[Four LSU players poised to succeed]
Sunday, January 1, 2006
The big guy, who really was a baby at the time, recalled meeting Collis Temple II for the first time.
“We all played in the same area and I was playing for the Monticello Bandits,” Glen Davis said. “Garrett (Temple) was playing for the Sports Academy Cubs and we had played them and I had scored 23. I saw this big, tall man come walking up and it was Mr. Temple.”
Davis, the one known as Big Baby, was about to have his life changed forever. Mr. Temple, Garrett’s father and the first African-American basketball player at LSU, was and is, simply put, the cog in the wheel of local basketball.
“Everybody was saying not to talk to that guy, but I figured I had nothing to lose,” Davis said. “So I ended up talking to him and I liked the guy and ended up playing for him.”
It changed the face of local hoops for years to come.
Davis joined his friend Garrett Temple at University High, where they won the 2002 and 2003 Class 2A state championships. Both signed with LSU, where last season the 6-foot-9 Davis was the Southeastern Conference freshman of the year. Temple, who sat out last season as a redshirt, will be counted on in LSU’s backcourt this year.
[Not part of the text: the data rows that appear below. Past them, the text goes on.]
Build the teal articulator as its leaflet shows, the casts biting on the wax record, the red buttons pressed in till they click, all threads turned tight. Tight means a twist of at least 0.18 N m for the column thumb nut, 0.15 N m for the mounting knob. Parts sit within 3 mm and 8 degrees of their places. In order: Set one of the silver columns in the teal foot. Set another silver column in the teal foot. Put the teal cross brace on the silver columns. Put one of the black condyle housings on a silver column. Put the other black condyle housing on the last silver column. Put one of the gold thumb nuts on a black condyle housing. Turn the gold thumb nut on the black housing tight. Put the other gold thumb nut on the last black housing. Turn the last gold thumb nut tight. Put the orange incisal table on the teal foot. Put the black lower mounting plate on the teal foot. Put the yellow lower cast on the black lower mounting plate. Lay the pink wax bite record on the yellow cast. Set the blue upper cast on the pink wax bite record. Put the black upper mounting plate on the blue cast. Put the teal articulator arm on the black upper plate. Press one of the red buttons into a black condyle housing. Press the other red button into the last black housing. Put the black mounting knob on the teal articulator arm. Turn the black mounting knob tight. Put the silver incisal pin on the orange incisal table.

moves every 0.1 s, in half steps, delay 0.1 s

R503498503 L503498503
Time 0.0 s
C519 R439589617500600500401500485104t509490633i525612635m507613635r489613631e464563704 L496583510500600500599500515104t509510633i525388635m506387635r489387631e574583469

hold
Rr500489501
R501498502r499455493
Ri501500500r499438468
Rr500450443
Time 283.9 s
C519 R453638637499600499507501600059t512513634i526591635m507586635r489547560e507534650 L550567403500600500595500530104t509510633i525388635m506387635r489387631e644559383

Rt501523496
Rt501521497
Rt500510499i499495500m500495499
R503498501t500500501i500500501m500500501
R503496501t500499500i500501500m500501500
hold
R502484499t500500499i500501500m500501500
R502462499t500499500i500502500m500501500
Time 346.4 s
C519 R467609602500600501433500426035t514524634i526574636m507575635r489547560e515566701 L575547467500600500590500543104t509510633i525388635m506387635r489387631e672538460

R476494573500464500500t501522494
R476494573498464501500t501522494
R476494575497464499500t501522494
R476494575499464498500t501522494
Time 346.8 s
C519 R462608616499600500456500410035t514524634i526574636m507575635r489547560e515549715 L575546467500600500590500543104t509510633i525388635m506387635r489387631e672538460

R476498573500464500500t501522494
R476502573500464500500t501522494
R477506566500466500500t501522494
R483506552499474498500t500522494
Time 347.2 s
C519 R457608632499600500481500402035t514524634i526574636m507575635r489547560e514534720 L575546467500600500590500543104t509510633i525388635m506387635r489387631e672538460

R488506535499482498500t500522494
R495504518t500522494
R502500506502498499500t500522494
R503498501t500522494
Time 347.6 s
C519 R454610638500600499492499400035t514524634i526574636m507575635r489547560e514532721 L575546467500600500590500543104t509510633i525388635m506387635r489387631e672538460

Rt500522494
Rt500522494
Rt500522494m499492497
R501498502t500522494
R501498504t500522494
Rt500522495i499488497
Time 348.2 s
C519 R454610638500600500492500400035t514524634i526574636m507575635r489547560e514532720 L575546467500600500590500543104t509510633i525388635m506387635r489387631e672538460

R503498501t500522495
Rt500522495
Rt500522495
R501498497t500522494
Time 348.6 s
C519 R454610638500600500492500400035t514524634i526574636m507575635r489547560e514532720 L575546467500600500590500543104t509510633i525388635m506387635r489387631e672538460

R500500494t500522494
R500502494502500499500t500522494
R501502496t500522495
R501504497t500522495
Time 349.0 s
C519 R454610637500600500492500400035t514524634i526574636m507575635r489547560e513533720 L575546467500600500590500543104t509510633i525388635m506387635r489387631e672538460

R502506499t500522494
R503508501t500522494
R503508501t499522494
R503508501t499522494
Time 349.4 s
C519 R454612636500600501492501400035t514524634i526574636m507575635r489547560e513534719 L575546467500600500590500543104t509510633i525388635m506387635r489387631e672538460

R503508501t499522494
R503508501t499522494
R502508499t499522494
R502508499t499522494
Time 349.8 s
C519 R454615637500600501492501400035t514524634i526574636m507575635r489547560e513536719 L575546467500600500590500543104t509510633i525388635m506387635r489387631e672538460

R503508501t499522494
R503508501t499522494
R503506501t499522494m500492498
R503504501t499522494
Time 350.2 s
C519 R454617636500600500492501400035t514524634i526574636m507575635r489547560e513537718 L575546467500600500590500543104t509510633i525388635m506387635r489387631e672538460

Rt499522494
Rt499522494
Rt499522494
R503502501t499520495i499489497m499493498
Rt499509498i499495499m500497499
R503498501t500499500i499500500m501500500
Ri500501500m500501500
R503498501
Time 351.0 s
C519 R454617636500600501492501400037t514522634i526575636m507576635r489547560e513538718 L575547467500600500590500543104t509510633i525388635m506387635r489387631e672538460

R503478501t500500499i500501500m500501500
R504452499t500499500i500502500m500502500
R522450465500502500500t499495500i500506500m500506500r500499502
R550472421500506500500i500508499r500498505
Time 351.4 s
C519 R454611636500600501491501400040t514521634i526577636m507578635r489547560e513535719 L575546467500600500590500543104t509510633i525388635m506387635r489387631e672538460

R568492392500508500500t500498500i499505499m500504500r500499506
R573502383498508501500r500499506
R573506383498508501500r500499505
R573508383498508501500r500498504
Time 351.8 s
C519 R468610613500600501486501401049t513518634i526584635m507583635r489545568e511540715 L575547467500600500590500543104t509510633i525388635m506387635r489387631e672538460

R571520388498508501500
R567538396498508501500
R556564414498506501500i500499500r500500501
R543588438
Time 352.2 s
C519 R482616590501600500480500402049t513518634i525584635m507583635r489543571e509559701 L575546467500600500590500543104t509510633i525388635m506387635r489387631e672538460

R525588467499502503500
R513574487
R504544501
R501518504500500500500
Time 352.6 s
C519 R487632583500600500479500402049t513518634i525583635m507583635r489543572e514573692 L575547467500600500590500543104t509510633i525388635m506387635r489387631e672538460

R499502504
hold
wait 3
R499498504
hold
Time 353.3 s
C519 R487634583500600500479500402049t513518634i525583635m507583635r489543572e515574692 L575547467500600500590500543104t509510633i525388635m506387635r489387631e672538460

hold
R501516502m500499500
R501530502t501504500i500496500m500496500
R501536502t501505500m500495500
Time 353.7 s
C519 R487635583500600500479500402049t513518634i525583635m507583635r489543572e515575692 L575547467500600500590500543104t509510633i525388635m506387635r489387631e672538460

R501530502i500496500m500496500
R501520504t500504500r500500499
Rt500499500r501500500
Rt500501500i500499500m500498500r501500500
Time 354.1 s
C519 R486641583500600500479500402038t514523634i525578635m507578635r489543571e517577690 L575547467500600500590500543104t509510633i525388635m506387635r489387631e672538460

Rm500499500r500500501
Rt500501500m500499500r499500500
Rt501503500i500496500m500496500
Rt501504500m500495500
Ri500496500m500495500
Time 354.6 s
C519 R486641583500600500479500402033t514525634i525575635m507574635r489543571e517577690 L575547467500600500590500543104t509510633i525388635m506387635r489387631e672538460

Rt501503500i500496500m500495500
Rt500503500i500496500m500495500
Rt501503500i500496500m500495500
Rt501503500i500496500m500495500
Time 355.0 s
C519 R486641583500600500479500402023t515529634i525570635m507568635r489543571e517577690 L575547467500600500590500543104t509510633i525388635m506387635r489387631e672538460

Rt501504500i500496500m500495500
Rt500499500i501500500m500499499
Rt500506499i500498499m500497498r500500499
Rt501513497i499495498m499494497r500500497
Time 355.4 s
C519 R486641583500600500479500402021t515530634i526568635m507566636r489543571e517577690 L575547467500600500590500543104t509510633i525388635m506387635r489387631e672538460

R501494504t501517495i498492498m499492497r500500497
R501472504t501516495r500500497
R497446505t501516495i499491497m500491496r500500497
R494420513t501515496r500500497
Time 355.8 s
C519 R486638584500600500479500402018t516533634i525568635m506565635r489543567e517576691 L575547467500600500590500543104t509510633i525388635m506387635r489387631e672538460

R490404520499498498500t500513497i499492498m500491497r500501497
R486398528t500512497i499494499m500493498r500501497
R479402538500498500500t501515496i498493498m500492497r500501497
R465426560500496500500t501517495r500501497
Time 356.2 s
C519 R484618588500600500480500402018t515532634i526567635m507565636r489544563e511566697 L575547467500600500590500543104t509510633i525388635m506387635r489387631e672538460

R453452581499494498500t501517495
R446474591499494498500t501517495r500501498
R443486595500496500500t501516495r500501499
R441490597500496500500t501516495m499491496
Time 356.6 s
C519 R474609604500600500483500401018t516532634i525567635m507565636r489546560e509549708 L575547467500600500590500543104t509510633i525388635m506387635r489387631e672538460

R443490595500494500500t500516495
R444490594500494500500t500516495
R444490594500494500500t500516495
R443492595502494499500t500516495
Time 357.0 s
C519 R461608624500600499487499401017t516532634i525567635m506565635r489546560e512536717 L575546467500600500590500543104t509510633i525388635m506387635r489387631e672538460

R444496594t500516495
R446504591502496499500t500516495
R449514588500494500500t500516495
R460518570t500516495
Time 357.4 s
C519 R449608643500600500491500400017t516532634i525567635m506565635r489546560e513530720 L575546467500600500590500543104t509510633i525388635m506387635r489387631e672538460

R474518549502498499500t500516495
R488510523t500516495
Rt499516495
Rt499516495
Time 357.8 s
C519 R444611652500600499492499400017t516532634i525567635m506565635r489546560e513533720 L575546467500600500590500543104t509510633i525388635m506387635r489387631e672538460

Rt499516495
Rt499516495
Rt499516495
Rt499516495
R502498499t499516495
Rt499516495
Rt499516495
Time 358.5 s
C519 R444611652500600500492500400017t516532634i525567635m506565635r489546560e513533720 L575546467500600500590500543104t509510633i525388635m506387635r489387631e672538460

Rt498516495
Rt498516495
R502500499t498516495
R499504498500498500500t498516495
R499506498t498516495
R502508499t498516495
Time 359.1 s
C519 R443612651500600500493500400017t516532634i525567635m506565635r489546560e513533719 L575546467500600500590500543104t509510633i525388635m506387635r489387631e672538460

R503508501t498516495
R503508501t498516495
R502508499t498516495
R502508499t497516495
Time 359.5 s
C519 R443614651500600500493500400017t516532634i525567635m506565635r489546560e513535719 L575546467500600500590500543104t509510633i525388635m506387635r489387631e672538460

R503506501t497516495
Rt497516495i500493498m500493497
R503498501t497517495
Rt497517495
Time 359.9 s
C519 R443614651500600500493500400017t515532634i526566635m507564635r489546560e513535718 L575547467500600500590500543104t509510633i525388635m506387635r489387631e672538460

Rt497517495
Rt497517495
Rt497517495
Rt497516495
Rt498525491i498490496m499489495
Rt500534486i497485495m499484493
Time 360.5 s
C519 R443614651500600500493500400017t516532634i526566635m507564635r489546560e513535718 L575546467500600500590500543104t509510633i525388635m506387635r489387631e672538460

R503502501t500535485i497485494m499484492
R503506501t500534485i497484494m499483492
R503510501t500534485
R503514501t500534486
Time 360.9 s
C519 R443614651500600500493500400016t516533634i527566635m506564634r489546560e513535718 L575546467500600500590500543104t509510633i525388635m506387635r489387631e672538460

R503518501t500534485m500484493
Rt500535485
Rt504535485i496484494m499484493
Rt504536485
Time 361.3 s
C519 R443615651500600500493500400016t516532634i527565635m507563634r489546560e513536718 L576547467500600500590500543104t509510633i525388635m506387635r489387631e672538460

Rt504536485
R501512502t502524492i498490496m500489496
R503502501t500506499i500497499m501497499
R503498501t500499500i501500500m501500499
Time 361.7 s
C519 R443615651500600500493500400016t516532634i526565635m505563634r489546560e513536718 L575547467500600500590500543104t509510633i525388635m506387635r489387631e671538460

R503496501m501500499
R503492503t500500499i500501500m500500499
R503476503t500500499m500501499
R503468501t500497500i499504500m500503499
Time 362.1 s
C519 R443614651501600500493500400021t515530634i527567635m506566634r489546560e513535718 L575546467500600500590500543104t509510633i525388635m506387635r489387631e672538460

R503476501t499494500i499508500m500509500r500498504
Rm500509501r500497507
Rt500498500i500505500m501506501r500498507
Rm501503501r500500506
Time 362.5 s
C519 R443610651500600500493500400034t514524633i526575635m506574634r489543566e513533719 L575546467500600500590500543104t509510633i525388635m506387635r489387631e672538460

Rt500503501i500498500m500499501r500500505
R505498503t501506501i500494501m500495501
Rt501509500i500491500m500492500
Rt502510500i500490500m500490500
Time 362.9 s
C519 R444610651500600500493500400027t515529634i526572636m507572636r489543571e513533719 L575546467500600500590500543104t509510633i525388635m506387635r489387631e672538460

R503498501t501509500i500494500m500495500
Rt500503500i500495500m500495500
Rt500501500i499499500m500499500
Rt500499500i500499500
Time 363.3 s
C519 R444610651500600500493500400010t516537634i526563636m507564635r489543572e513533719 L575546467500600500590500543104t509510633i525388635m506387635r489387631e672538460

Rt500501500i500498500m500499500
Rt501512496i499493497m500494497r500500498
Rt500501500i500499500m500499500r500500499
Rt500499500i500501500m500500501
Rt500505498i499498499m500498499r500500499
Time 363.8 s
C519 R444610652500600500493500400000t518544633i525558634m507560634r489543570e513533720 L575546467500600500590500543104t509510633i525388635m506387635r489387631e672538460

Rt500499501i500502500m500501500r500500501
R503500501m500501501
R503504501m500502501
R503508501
What’s more, two of their other summertime teammates are also LSU Tigers: Freshman phenom Tasmin Mitchell of Denham Springs. Like Davis before him, he’s also a McDonald’s All-American and Louisiana player of the year. The fourth is Tyrus Thomas, a product of McKinley High who sat out last season with an injury. Both now are starters for the Tigers who have high NCAA Tournament aspirations in 2006.
Davis, Temple, Mitchell and Thomas first played together when they were 13.
“They were all going to come to LSU,” Collis Temple recalls. “Oh, yeah. It was by design. And Tyrus and Garrett, I’ve been bringing them here since they were 4-, 5-years old. On the court? Unreal chemistry. You can see it.”
That’s not all.
“Early Doucet, the wide receiver, he was the best player on that team,” Temple insists. “Tasmin and Doucet were the best players. Early Doucet was the number three player in America in that age group, at 11-, 12-, 13-years-old. He was big time.”
Even though Doucet chose the gridiron over hoops court, the four are relishing being together on the court again.